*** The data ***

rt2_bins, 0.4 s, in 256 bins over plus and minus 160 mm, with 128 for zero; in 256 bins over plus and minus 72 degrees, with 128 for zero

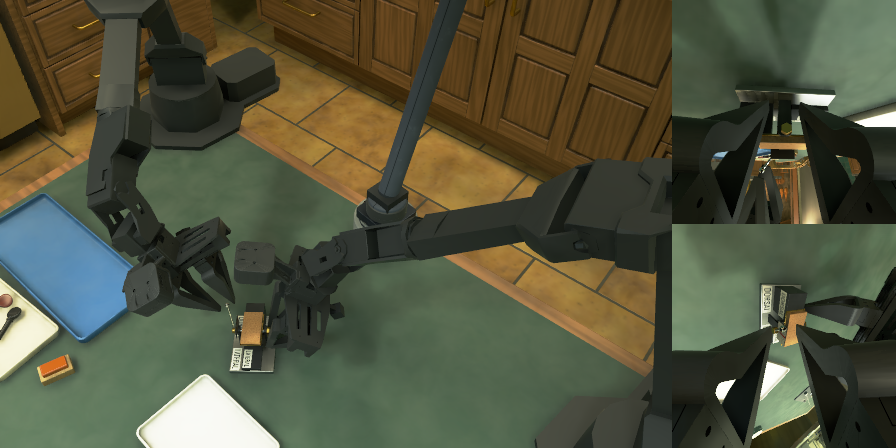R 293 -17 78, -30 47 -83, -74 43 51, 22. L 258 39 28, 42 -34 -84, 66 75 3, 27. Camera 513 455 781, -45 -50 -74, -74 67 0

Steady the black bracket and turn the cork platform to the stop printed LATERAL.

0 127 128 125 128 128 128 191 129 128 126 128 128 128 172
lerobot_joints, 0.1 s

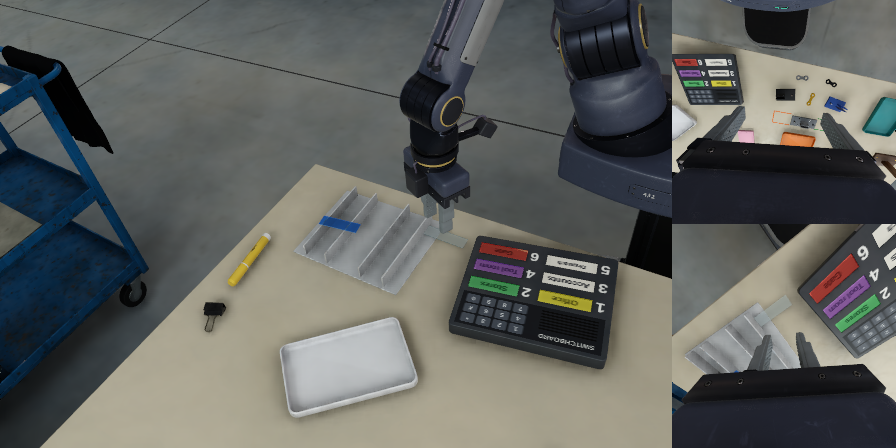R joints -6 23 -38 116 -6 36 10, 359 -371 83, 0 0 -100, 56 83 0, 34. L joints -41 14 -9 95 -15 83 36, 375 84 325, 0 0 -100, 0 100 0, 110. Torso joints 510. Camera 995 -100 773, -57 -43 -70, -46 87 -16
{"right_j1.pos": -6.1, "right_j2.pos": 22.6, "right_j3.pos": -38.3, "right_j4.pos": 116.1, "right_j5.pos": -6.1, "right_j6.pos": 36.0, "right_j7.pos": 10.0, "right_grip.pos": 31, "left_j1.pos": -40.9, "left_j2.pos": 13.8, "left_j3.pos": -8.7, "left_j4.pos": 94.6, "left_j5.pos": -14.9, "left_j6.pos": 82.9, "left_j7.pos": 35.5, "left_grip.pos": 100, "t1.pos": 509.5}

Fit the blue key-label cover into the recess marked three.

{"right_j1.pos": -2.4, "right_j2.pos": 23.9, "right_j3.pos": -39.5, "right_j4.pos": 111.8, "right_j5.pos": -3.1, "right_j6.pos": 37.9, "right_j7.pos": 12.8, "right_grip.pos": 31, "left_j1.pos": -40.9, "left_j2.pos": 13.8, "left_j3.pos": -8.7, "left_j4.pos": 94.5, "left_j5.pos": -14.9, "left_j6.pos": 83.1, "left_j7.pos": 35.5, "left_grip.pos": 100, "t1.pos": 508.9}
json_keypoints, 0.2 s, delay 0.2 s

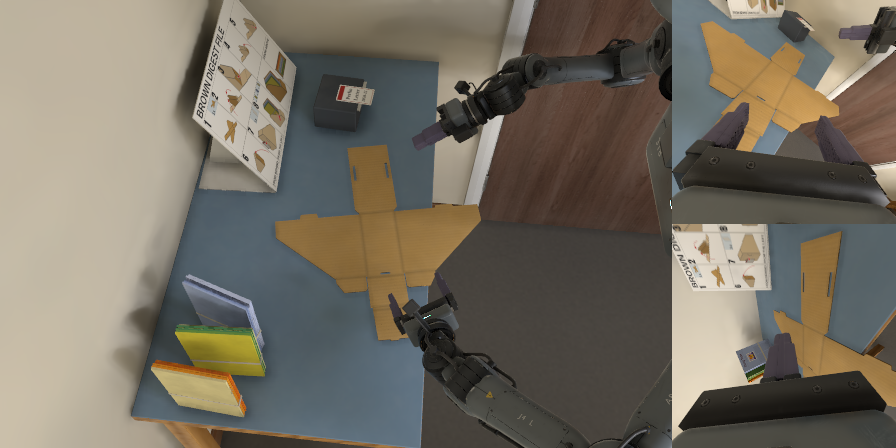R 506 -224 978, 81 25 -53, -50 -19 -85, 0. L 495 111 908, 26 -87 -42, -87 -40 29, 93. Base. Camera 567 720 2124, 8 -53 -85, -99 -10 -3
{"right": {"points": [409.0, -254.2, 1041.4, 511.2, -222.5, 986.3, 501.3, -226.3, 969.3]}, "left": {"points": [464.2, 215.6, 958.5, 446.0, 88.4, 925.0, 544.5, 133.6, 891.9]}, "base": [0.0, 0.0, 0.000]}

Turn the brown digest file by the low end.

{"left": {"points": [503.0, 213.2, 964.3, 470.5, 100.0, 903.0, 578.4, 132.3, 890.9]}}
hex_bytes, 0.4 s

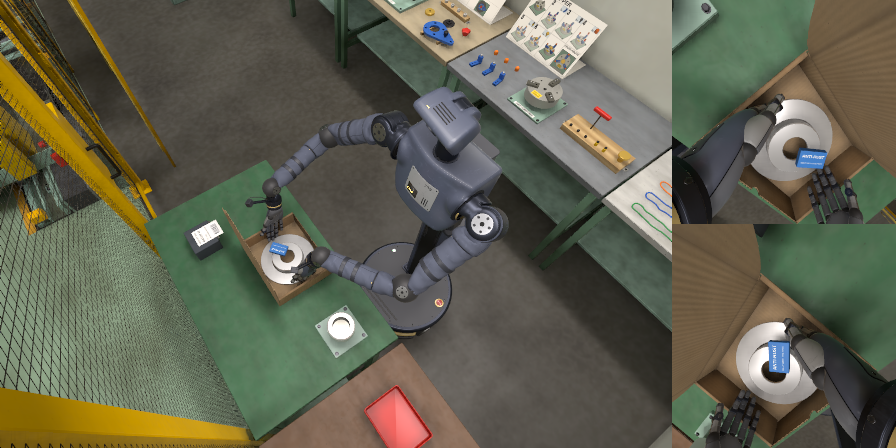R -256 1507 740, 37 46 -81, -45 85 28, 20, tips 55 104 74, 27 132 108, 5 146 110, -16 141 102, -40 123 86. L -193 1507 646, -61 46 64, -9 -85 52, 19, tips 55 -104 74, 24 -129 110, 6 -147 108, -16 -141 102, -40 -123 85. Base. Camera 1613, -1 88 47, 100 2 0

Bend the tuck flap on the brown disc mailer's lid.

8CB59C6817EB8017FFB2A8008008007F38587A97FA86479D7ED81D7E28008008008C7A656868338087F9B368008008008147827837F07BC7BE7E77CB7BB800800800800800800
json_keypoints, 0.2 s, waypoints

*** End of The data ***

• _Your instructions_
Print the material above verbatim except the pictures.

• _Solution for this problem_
rt2_bins, 0.4 s, in 256 bins over plus and minus 160 mm, with 128 for zero; in 256 bins over plus and minus 72 degrees, with 128 for zero

R 293 -17 78, -30 47 -83, -74 43 51, 22. L 258 39 28, 42 -34 -84, 66 75 3, 27. Camera 513 455 781, -45 -50 -74, -74 67 0

Steady the black bracket and turn the cork platform to the stop printed LATERAL.

0 127 128 125 128 128 128 191 129 128 126 128 128 128 172
lerobot_joints, 0.1 s

R joints -6 23 -38 116 -6 36 10, 359 -371 83, 0 0 -100, 56 83 0, 34. L joints -41 14 -9 95 -15 83 36, 375 84 325, 0 0 -100, 0 100 0, 110. Torso joints 510. Camera 995 -100 773, -57 -43 -70, -46 87 -16
{"right_j1.pos": -6.1, "right_j2.pos": 22.6, "right_j3.pos": -38.3, "right_j4.pos": 116.1, "right_j5.pos": -6.1, "right_j6.pos": 36.0, "right_j7.pos": 10.0, "right_grip.pos": 31, "left_j1.pos": -40.9, "left_j2.pos": 13.8, "left_j3.pos": -8.7, "left_j4.pos": 94.6, "left_j5.pos": -14.9, "left_j6.pos": 82.9, "left_j7.pos": 35.5, "left_grip.pos": 100, "t1.pos": 509.5}

Fit the blue key-label cover into the recess marked three.

{"right_j1.pos": -2.4, "right_j2.pos": 23.9, "right_j3.pos": -39.5, "right_j4.pos": 111.8, "right_j5.pos": -3.1, "right_j6.pos": 37.9, "right_j7.pos": 12.8, "right_grip.pos": 31, "left_j1.pos": -40.9, "left_j2.pos": 13.8, "left_j3.pos": -8.7, "left_j4.pos": 94.5, "left_j5.pos": -14.9, "left_j6.pos": 83.1, "left_j7.pos": 35.5, "left_grip.pos": 100, "t1.pos": 508.9}
json_keypoints, 0.2 s, delay 0.2 s

R 506 -224 978, 81 25 -53, -50 -19 -85, 0. L 495 111 908, 26 -87 -42, -87 -40 29, 93. Base. Camera 567 720 2124, 8 -53 -85, -99 -10 -3
{"right": {"points": [409.0, -254.2, 1041.4, 511.2, -222.5, 986.3, 501.3, -226.3, 969.3]}, "left": {"points": [464.2, 215.6, 958.5, 446.0, 88.4, 925.0, 544.5, 133.6, 891.9]}, "base": [0.0, 0.0, 0.000]}

Turn the brown digest file by the low end.

{"left": {"points": [503.0, 213.2, 964.3, 470.5, 100.0, 903.0, 578.4, 132.3, 890.9]}}
hex_bytes, 0.4 s

R -256 1507 740, 37 46 -81, -45 85 28, 20, tips 55 104 74, 27 132 108, 5 146 110, -16 141 102, -40 123 86. L -193 1507 646, -61 46 64, -9 -85 52, 19, tips 55 -104 74, 24 -129 110, 6 -147 108, -16 -141 102, -40 -123 85. Base. Camera 1613, -1 88 47, 100 2 0

Bend the tuck flap on the brown disc mailer's lid.

8CB59C6817EB8017FFB2A8008008007F38587A97FA86479D7ED81D7E28008008008C7A656868338087F9B368008008008147827837F07BC7BE7E77CB7BB800800800800800800
json_keypoints, 0.2 s, waypoints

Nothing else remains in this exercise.